Orphan Girl Dame Wonder 1856 John McLoughlin hand color children’s picture book
Brian DiMambro- Antiquarian Books, Maps & Prints







Dame Wonder's Picture Books- The Orphan Girl.
Published NY, John McLoughlin, 24 Beekman, c.1856.
8 pp., eight hand colored (orig.) woodcut images.
An early McLoughlin, prior to the brothers joining imprint.
Nice clean example overall with excellent eye appeal.
Spine paper splitting, pages still gathered as issued with string tied spine, assorted small age spotting or soiling, light signs of handling, clearly an example which was set aside and taken care of.

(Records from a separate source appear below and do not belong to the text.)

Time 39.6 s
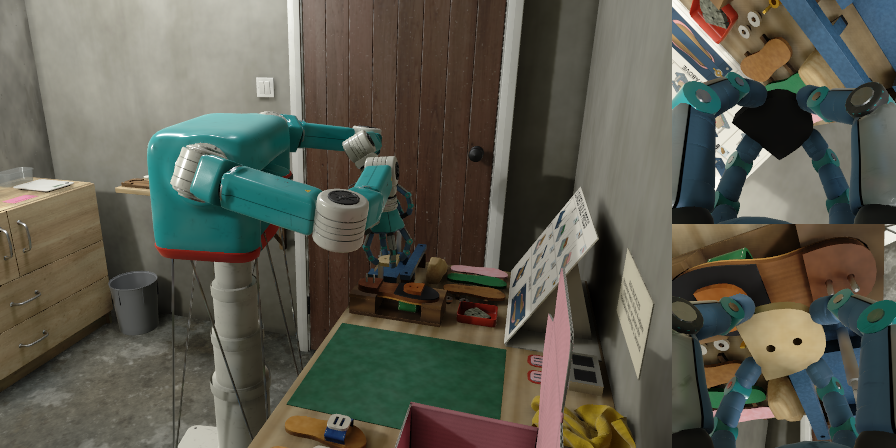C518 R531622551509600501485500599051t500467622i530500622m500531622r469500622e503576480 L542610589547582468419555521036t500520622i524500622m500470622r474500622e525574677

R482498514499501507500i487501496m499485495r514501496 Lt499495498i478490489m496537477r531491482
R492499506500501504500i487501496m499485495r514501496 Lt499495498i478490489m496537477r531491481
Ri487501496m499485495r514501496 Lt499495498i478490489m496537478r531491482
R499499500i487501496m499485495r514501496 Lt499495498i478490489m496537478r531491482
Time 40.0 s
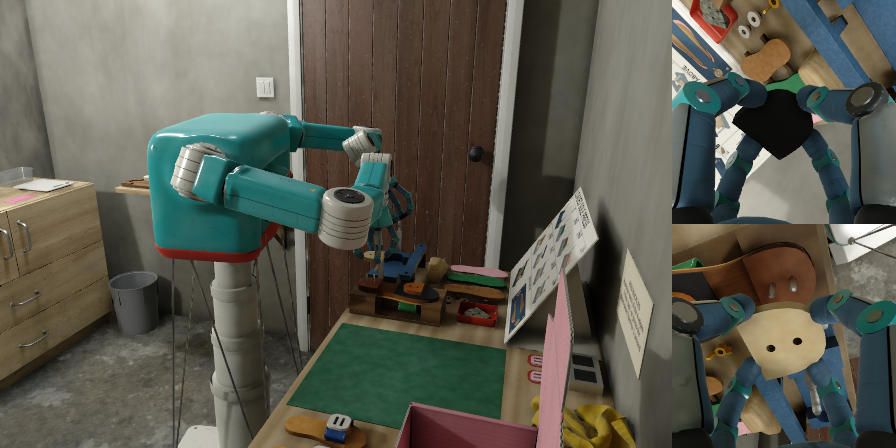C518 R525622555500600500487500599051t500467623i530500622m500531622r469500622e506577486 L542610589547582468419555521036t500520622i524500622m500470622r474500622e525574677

Nicer than you might expect for fragile juvenile paper booklets from the middle of the 19th century, so over 150 years old. Precursor to modern comic books of the 1930's and then Golden Age on.
Images still mostly clean.
The survival rate of 19th century color paper juvenile books such as this is very low, a minuscule percentage (almost certainly under 10% in most cases, probably 1-5% of half of all those originally produced. Some issues scattered all over the place in publishing history may all but no longer exist as copies.
So even if it were “a lot” made then, it would still be very modest by most modern standards of production.
Meaning the actual sales run of hand made books like this would have to be measured in low thousands, thus meaning survival rates probably below 100 -200 per title, with variations of course depending upon factors such as size, title, orig. price, condition, etc.
Therefore, all surviving examples of 19th century color juvenile books should be considered inherently scarce and worthy of acquisition on some level, their actual comparative rarity being mostly invisible to the uninformed observer.
Book measures c. 7 1/2“ H x 4 1/2“W.